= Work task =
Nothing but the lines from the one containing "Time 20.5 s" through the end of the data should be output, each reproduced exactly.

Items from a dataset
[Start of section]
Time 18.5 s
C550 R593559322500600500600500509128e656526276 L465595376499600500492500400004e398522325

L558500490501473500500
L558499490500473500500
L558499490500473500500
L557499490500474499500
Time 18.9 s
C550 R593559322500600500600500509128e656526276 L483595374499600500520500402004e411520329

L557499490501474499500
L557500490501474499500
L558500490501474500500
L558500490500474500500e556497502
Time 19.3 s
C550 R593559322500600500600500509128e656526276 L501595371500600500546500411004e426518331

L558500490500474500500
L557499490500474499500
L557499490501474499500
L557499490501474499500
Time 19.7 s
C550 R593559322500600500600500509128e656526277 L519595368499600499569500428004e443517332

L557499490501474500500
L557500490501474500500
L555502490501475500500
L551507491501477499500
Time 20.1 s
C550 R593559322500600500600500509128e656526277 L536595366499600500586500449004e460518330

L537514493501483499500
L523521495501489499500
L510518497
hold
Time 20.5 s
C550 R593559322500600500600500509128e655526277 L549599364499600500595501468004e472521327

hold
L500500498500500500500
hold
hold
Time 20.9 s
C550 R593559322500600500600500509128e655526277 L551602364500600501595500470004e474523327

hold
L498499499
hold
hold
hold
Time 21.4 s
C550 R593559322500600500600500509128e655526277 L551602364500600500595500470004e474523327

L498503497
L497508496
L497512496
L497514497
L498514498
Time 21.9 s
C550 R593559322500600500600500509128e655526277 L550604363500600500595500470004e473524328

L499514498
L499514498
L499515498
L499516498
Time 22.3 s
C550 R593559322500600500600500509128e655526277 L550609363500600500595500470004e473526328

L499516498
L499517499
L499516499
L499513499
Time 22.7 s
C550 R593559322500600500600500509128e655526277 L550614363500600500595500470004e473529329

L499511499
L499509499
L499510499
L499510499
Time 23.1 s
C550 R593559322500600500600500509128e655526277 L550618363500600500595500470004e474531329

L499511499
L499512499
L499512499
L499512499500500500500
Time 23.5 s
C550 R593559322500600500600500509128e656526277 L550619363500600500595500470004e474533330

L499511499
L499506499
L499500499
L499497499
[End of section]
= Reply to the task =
Time 20.5 s
C550 R593559322500600500600500509128e655526277 L549599364499600500595501468004e472521327

hold
L500500498500500500500
hold
hold
Time 20.9 s
C550 R593559322500600500600500509128e655526277 L551602364500600501595500470004e474523327

hold
L498499499
hold
hold
hold
Time 21.4 s
C550 R593559322500600500600500509128e655526277 L551602364500600500595500470004e474523327

L498503497
L497508496
L497512496
L497514497
L498514498
Time 21.9 s
C550 R593559322500600500600500509128e655526277 L550604363500600500595500470004e473524328

L499514498
L499514498
L499515498
L499516498
Time 22.3 s
C550 R593559322500600500600500509128e655526277 L550609363500600500595500470004e473526328

L499516498
L499517499
L499516499
L499513499
Time 22.7 s
C550 R593559322500600500600500509128e655526277 L550614363500600500595500470004e473529329

L499511499
L499509499
L499510499
L499510499
Time 23.1 s
C550 R593559322500600500600500509128e655526277 L550618363500600500595500470004e474531329

L499511499
L499512499
L499512499
L499512499500500500500
Time 23.5 s
C550 R593559322500600500600500509128e656526277 L550619363500600500595500470004e474533330

L499511499
L499506499
L499500499
L499497499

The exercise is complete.